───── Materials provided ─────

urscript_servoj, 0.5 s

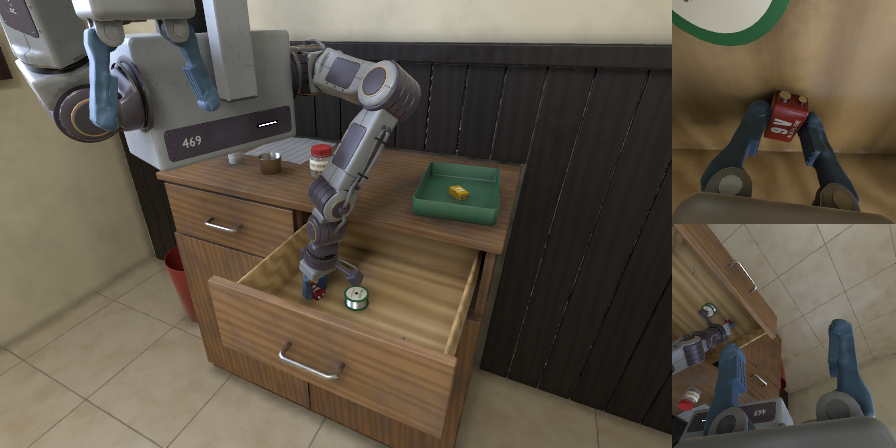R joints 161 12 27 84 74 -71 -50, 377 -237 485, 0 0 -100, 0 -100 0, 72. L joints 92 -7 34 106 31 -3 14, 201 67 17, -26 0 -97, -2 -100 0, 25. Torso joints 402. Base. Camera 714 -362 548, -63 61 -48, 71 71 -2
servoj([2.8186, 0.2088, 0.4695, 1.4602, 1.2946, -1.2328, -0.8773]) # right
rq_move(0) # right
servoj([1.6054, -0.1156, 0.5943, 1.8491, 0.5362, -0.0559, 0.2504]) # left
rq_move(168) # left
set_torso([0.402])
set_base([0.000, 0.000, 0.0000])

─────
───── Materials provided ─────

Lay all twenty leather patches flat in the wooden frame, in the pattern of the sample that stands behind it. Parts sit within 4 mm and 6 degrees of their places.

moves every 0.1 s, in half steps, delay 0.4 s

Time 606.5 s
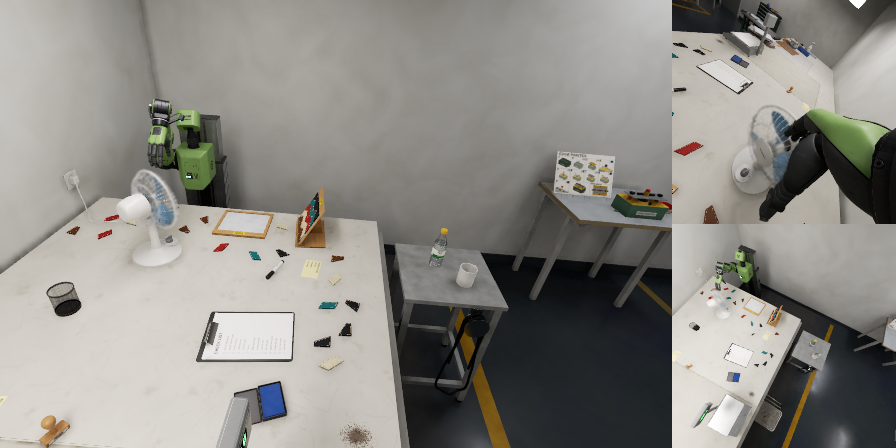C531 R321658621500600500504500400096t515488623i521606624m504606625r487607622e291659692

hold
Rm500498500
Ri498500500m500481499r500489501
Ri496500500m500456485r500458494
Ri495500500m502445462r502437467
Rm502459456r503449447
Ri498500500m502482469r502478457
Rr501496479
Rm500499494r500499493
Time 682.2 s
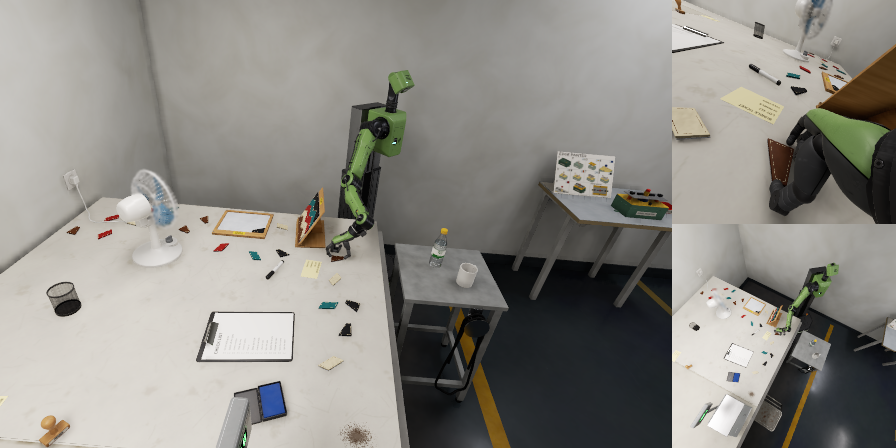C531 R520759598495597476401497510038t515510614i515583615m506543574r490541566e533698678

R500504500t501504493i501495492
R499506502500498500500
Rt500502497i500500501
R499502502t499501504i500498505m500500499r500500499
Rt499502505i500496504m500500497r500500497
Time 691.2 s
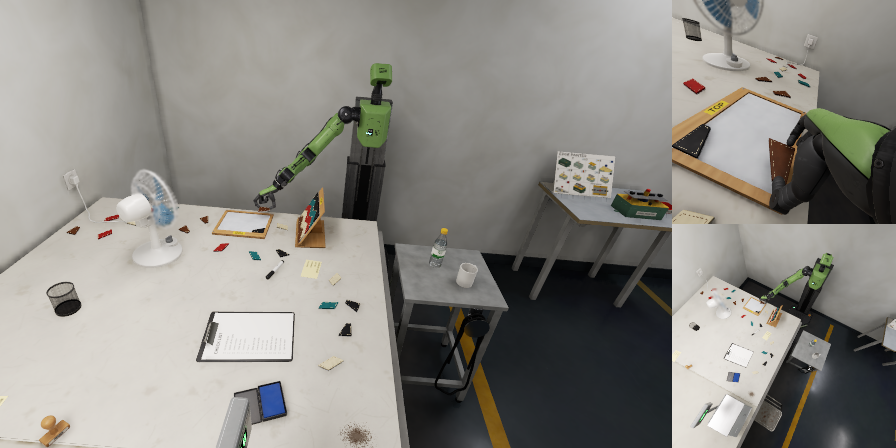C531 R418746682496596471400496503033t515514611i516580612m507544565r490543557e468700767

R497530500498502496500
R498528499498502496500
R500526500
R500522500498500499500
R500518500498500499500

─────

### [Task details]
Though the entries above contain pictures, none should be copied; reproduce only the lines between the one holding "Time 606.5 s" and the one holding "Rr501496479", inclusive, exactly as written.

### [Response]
Time 606.5 s
C531 R321658621500600500504500400096t515488623i521606624m504606625r487607622e291659692

hold
Rm500498500
Ri498500500m500481499r500489501
Ri496500500m500456485r500458494
Ri495500500m502445462r502437467
Rm502459456r503449447
Ri498500500m502482469r502478457
Rr501496479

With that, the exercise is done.